Im Übrigen hat es der BFH schon in seinem Beschluss vom 23. April 1993 III R 73/91 (BFH/NV 1993, 746) als einen die Wiedereinsetzung ausschließenden Umstand angesehen, wenn ein Posteingang, nachdem er nicht dem zuständigen Bearbeiter vorgelegt worden ist, von einem unzuständigen Bearbeiter in der irrtümlichen Annahme seiner Zuständigkeit falsch bearbeitet, z.B. in den Steuerakten abgelegt wird, obwohl eine Frist zu wahren ist. Der BFH hat in der vorgenannten Entscheidung sinngemäß verlangt, dass ein Sachbearbeiter beim Finanzamt --was erst recht für einen Sachgebietsleiter gelten müsste-- erkennt, wenn ihm ein Eingang entgegen den Vorschriften der FAGO als "Irrläufer" vorgelegt wird, und dass er in diesem Fall das betreffende Schriftstück an die Posteingangsstelle zurückleitet.

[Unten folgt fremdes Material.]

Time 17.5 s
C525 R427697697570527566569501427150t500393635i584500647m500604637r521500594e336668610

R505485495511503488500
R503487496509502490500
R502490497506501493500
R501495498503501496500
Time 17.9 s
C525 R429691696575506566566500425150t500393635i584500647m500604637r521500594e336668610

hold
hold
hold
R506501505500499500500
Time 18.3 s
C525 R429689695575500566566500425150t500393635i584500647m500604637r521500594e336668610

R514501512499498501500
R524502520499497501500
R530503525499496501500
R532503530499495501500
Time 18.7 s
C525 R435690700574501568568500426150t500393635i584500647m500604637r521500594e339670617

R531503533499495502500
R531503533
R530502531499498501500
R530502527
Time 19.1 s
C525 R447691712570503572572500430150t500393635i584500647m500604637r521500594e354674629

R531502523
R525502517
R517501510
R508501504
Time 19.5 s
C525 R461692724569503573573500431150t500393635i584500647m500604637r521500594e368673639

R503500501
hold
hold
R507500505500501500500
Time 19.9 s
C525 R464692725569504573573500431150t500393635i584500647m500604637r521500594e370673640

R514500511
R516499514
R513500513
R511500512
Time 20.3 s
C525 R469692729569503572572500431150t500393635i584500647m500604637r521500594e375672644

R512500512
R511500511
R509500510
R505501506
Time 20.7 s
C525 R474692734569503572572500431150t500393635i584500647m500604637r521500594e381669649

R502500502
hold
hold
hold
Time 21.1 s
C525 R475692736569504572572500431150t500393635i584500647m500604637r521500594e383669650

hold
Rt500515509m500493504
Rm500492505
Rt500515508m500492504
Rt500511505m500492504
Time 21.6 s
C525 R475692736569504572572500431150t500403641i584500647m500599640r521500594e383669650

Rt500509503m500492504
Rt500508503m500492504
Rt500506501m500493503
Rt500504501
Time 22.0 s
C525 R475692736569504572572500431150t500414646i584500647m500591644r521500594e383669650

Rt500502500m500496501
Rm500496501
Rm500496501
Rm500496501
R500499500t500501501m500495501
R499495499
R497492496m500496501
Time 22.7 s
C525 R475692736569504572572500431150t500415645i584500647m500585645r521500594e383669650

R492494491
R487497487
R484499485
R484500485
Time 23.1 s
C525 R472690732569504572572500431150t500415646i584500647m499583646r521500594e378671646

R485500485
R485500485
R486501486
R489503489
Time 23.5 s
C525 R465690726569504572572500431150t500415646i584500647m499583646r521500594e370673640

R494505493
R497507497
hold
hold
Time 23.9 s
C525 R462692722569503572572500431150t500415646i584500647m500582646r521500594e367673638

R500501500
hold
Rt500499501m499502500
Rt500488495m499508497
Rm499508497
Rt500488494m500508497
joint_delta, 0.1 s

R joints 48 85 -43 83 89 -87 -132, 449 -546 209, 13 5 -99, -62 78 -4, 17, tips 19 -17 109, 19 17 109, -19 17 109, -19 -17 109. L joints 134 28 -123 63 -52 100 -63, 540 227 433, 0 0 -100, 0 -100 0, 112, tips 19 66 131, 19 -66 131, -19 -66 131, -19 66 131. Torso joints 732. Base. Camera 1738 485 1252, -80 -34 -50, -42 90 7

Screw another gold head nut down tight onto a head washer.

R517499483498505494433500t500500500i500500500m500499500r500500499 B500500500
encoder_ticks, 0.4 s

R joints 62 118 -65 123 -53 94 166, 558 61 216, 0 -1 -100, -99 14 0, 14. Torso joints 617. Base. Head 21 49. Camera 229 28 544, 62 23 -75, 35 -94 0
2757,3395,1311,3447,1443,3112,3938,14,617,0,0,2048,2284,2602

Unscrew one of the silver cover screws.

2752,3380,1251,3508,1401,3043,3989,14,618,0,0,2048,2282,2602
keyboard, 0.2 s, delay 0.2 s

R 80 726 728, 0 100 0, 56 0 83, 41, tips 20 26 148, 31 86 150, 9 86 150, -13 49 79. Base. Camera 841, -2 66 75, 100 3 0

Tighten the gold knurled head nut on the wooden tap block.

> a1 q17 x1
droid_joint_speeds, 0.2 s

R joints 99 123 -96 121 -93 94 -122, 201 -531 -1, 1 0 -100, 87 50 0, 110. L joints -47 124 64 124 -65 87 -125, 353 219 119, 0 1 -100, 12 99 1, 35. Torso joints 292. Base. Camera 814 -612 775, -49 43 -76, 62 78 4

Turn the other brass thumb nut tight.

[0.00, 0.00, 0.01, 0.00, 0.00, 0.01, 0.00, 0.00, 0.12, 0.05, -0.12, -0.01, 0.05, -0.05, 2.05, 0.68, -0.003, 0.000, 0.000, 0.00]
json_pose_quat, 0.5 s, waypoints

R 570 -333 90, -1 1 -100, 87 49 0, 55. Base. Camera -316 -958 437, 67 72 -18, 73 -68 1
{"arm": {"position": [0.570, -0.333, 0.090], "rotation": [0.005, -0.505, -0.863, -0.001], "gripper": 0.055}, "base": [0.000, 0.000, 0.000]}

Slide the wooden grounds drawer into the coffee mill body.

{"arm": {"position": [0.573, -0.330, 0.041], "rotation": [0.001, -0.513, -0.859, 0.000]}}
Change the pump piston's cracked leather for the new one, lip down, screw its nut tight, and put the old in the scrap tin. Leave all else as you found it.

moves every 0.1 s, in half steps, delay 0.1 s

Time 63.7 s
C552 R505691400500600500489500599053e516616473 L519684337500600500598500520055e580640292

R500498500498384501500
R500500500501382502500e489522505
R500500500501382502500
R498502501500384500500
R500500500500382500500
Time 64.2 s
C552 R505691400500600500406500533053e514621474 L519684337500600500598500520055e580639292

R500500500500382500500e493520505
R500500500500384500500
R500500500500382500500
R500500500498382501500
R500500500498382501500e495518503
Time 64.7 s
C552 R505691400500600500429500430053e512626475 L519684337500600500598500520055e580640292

Jedenfalls sei sonst für einen erfolgreichen Wiedereinsetzungsantrag der Vortrag erforderlich, welche Organisations- und Überwachungsmaßnahmen getroffen worden sind, damit Irrläufer auf den richtigen Weg gebracht werden. An einem solchen Vortrag fehlt es auch im Streitfall.